SATILMA, DEĞİŞİM VE İKTİDAR / Ali Osman Zor – 15 Ocak 2020

İlk yayın tarihi: 15 Ocak 2020

Başarılı bir şekilde iktidarı ele geçiren ve elde tutmaya devam eden herkes, bu başarısında sadece kendi becerisini görmez; çevre şartlarını ve dış faktörlerin de kendi lehine etkisi olduğunu gayet iyi bilir. Aynı şekilde tersi de mümkün…

“Yönetenler” ile “yönetilenler”in aynı ilke ve prensiplere göre yaşadığı toplumlarda, âdil olan bir iktidarın “yüz eskimesi”nden başka çevre şartlarına dair, çoğu zaman kaygı duymasını gerektirecek menfî bir durum ortaya çıkmaz. Çünkü siyasetin hedefi olan birlik ve beraberlik “Devlet” çatısı altında Adalet temelinde toplumun umumuna hâkim olacak şekilde sağlanmıştır. Böyle toplumlarda memnuniyetsizlikler esasa dair olmaktan ziyade, günlük uygulamalar üzerinden dile getirilir.
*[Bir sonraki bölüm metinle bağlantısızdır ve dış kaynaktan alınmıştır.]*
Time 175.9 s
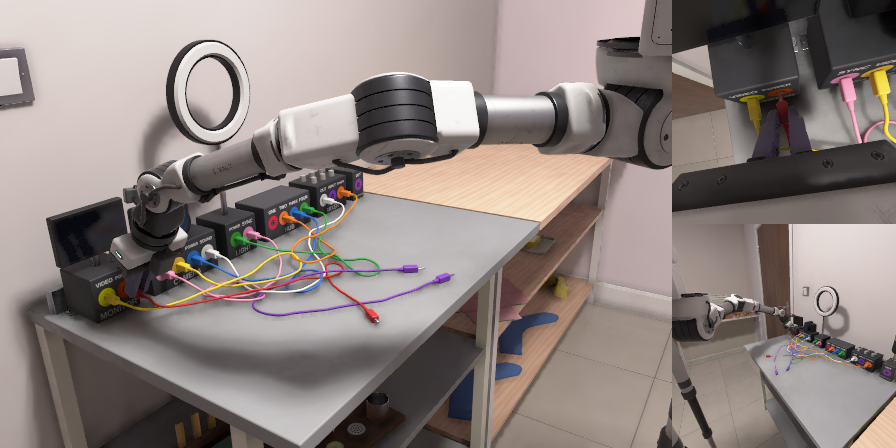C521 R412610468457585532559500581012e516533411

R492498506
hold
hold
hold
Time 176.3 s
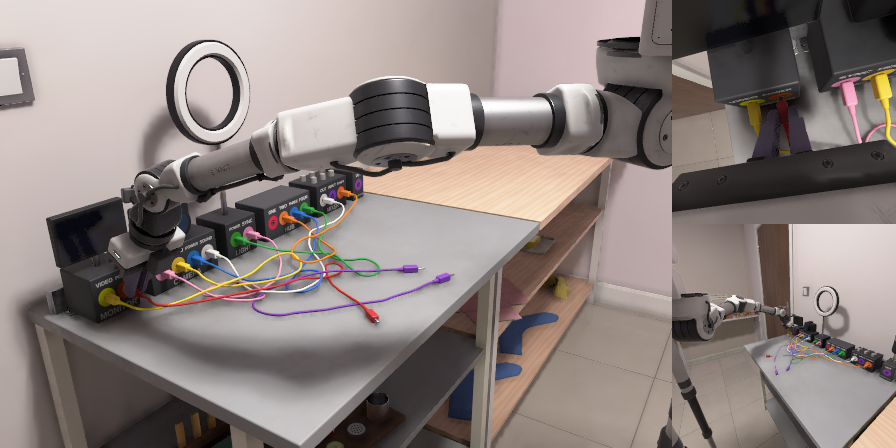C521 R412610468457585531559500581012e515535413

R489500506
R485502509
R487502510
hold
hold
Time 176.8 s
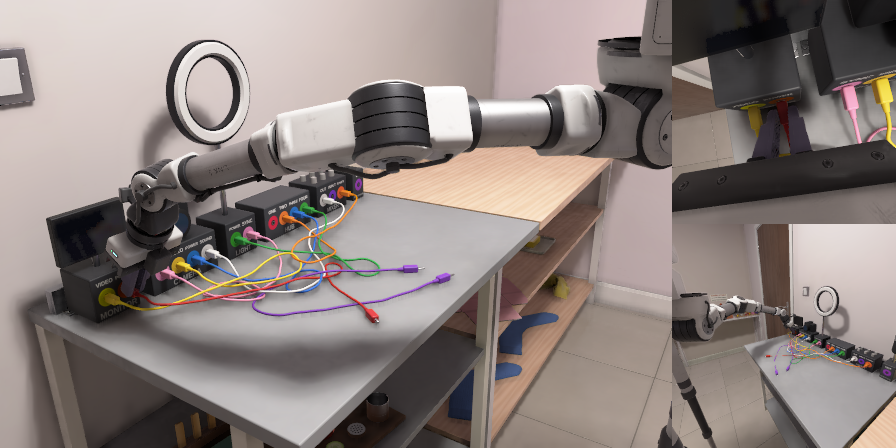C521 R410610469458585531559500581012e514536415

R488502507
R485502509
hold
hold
Siyasetin, yukarıda ifade ettiğimiz “birlik ve beraberlik” hedefine aykırı olarak bir zümrenin, bir kesimin veya belli bir elit sermaye grubunun çıkarlarına hizmet ettiği toplumlarda ise, durum çok farklı olacağı gibi, ortaya çıkacak gerilim ve çatışmanın da seviyesi yüksek olur.
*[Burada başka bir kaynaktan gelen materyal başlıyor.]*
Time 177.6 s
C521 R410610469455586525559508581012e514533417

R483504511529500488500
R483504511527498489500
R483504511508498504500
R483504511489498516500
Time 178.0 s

Gerilim ve çatışma her zaman eş zamanlı olarak ortaya çıkmayabilir. Bir toplumda “idare edenler” ve “edilenler” arasında uzun yıllara yayılan bir gerilim var olabilir ama bu gerilim, çok uzun seneler sonra çatışmaya dönüşebilir, bazen de dönüşmeyebilir. Çünkü gerilim, ortaya konulan her bir uygulamanın doğrudan muhatabı ve etkileneni olarak toplumun bütün fertleri tarafından kaçınılmaz bir şekilde yaşanan bir olgu iken, çatışma ise, kendini güçlü hisseden iki tarafın da örgütlü olarak karşı karşıya geldikleri bir sosyal ilişki türüdür. Gerilimin istenmeden, gayrı iradî bir etkilenme sürecini ifâde etmesine mukâbil, çatışma plânlı, örgütlü, iradî bir faaliyettir.

Bundan dolayı “Kesin İnançlılar”ın yazarı Eric Hoffer meseleyi şöyle çerçevelemiş; “hoşnutsuzluk tek başına değişim isteği meydana getirmez. Hoşnutsuzluğa “güçlü hissetme” eşlik etmeli… (…) Hoşnutsuzluğun bizzat kendisi her zaman bir değişiklik isteği yaratmaz. Hoşnutsuzluğun muhalefet hâline gelebilmesi için, başka etkenlerin de mevcut olması gerekir. Bu etkenlerden birisi kendini güçlü hissetmektir.”

“Muhalefet” şuurlu olarak hoşnutsuz kitlelere kendilerini güçlü hissettirecek tutum ve tavırları sergilemekten geri duruyorsa -ki, bunun adı ilk akla gelen tabirle, korkaklık ve teslimiyettir-, korkaklığın yaygınlaşma eğilimi ve sirâyet hızından dolayı da kitleler / idare edilenler, mevcut durumdan hoşnut olmadıkları hâlde, düzen değişimi için gerekli olan cesareti sergileyemezler…

Altını çizdiğimiz bu husustan dolayı hoşnutsuz kitlelere “güç hissi” aşılayabilen lider ve kadrolar devrim hareketlerinin de önderliğine hak kazanırlar. Bu hususa bağlı olarak şunu da ifâde etmemiz gerekir ki; iktidarlar etrafında öbeklenmiş ve her türlü devlet imkân ve araçlarını kullanarak mevcut durumlarını korumak için “cesaret” sergileyenlerin “cesaret”leri, gerçek cesaret değildir. Onlar, korkaklıklarını gizlemek için taktıkları“ cesaret” maskesiyle, işleyişinden memnun oldukları bir düzenin değişebileceği endişesi içinde memnuniyetsiz kitleyi devamlı gererek “korku çemberi”nde tutabilme gayretlerini “cesaret” olarak pazarlamaktadırlar.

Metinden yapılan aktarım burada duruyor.